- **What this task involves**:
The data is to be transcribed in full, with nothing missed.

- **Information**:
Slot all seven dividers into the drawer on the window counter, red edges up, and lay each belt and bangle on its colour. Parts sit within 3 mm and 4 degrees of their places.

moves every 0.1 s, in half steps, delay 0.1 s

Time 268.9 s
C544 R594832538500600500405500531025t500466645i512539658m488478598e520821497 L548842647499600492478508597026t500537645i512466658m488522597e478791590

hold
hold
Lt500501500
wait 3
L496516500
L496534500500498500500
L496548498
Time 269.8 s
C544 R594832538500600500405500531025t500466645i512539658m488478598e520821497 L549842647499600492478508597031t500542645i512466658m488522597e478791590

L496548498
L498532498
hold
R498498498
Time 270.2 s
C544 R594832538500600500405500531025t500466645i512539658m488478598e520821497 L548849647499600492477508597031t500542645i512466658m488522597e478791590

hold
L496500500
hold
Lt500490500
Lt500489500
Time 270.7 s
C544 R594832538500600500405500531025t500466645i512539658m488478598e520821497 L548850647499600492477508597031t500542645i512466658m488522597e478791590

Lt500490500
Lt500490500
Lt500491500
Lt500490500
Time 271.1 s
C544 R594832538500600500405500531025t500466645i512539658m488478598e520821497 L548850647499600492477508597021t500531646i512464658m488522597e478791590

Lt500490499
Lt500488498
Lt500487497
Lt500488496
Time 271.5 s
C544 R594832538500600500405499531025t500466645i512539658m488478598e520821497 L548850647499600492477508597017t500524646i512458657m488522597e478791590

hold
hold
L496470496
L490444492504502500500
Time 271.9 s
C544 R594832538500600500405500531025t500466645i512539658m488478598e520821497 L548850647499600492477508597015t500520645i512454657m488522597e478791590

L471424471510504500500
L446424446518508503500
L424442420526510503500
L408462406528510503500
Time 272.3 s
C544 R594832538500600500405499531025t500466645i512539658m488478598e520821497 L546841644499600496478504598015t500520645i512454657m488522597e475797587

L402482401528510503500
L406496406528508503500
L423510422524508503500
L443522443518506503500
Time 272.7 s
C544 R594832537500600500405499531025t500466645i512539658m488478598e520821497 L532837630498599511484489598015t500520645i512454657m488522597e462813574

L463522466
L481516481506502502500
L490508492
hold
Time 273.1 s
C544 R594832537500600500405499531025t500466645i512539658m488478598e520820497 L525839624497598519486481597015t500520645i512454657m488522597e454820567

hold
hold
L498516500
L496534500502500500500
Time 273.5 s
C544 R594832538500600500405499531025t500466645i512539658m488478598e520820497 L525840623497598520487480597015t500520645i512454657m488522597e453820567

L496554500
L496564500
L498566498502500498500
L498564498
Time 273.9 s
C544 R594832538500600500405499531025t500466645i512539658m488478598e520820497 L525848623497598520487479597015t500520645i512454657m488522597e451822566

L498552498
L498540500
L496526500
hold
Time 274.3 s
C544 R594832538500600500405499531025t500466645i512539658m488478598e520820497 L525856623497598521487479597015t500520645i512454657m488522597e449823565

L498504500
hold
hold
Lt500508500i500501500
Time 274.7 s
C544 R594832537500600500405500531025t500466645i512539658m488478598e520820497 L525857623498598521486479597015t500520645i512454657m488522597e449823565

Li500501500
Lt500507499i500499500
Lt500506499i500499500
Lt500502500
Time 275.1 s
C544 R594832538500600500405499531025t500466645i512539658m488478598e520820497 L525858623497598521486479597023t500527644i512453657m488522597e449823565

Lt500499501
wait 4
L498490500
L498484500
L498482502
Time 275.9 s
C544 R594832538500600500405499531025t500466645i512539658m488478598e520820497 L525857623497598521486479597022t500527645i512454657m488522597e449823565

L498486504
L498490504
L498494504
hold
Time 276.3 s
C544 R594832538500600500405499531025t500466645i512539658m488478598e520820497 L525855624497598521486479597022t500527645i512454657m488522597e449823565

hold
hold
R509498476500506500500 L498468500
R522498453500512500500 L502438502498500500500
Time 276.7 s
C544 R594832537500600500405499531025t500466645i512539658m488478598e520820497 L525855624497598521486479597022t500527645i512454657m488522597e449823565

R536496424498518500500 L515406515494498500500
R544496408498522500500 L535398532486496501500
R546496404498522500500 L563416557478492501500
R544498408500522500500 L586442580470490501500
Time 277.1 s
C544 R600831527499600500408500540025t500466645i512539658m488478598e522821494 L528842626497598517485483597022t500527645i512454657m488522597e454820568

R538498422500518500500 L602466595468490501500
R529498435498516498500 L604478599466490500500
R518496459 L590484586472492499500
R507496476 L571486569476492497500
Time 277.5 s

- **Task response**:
Slot all seven dividers into the drawer on the window counter, red edges up, and lay each belt and bangle on its colour. Parts sit within 3 mm and 4 degrees of their places.

moves every 0.1 s, in half steps, delay 0.1 s

Time 268.9 s
C544 R594832538500600500405500531025t500466645i512539658m488478598e520821497 L548842647499600492478508597026t500537645i512466658m488522597e478791590

hold
hold
Lt500501500
wait 3
L496516500
L496534500500498500500
L496548498
Time 269.8 s
C544 R594832538500600500405500531025t500466645i512539658m488478598e520821497 L549842647499600492478508597031t500542645i512466658m488522597e478791590

L496548498
L498532498
hold
R498498498
Time 270.2 s
C544 R594832538500600500405500531025t500466645i512539658m488478598e520821497 L548849647499600492477508597031t500542645i512466658m488522597e478791590

hold
L496500500
hold
Lt500490500
Lt500489500
Time 270.7 s
C544 R594832538500600500405500531025t500466645i512539658m488478598e520821497 L548850647499600492477508597031t500542645i512466658m488522597e478791590

Lt500490500
Lt500490500
Lt500491500
Lt500490500
Time 271.1 s
C544 R594832538500600500405500531025t500466645i512539658m488478598e520821497 L548850647499600492477508597021t500531646i512464658m488522597e478791590

Lt500490499
Lt500488498
Lt500487497
Lt500488496
Time 271.5 s
C544 R594832538500600500405499531025t500466645i512539658m488478598e520821497 L548850647499600492477508597017t500524646i512458657m488522597e478791590

hold
hold
L496470496
L490444492504502500500
Time 271.9 s
C544 R594832538500600500405500531025t500466645i512539658m488478598e520821497 L548850647499600492477508597015t500520645i512454657m488522597e478791590

L471424471510504500500
L446424446518508503500
L424442420526510503500
L408462406528510503500
Time 272.3 s
C544 R594832538500600500405499531025t500466645i512539658m488478598e520821497 L546841644499600496478504598015t500520645i512454657m488522597e475797587

L402482401528510503500
L406496406528508503500
L423510422524508503500
L443522443518506503500
Time 272.7 s
C544 R594832537500600500405499531025t500466645i512539658m488478598e520821497 L532837630498599511484489598015t500520645i512454657m488522597e462813574

L463522466
L481516481506502502500
L490508492
hold
Time 273.1 s
C544 R594832537500600500405499531025t500466645i512539658m488478598e520820497 L525839624497598519486481597015t500520645i512454657m488522597e454820567

hold
hold
L498516500
L496534500502500500500
Time 273.5 s
C544 R594832538500600500405499531025t500466645i512539658m488478598e520820497 L525840623497598520487480597015t500520645i512454657m488522597e453820567

L496554500
L496564500
L498566498502500498500
L498564498
Time 273.9 s
C544 R594832538500600500405499531025t500466645i512539658m488478598e520820497 L525848623497598520487479597015t500520645i512454657m488522597e451822566

L498552498
L498540500
L496526500
hold
Time 274.3 s
C544 R594832538500600500405499531025t500466645i512539658m488478598e520820497 L525856623497598521487479597015t500520645i512454657m488522597e449823565

L498504500
hold
hold
Lt500508500i500501500
Time 274.7 s
C544 R594832537500600500405500531025t500466645i512539658m488478598e520820497 L525857623498598521486479597015t500520645i512454657m488522597e449823565

Li500501500
Lt500507499i500499500
Lt500506499i500499500
Lt500502500
Time 275.1 s
C544 R594832538500600500405499531025t500466645i512539658m488478598e520820497 L525858623497598521486479597023t500527644i512453657m488522597e449823565

Lt500499501
wait 4
L498490500
L498484500
L498482502
Time 275.9 s
C544 R594832538500600500405499531025t500466645i512539658m488478598e520820497 L525857623497598521486479597022t500527645i512454657m488522597e449823565

L498486504
L498490504
L498494504
hold
Time 276.3 s
C544 R594832538500600500405499531025t500466645i512539658m488478598e520820497 L525855624497598521486479597022t500527645i512454657m488522597e449823565

hold
hold
R509498476500506500500 L498468500
R522498453500512500500 L502438502498500500500
Time 276.7 s
C544 R594832537500600500405499531025t500466645i512539658m488478598e520820497 L525855624497598521486479597022t500527645i512454657m488522597e449823565

R536496424498518500500 L515406515494498500500
R544496408498522500500 L535398532486496501500
R546496404498522500500 L563416557478492501500
R544498408500522500500 L586442580470490501500
Time 277.1 s
C544 R600831527499600500408500540025t500466645i512539658m488478598e522821494 L528842626497598517485483597022t500527645i512454657m488522597e454820568

R538498422500518500500 L602466595468490501500
R529498435498516498500 L604478599466490500500
R518496459 L590484586472492499500
R507496476 L571486569476492497500
Time 277.5 s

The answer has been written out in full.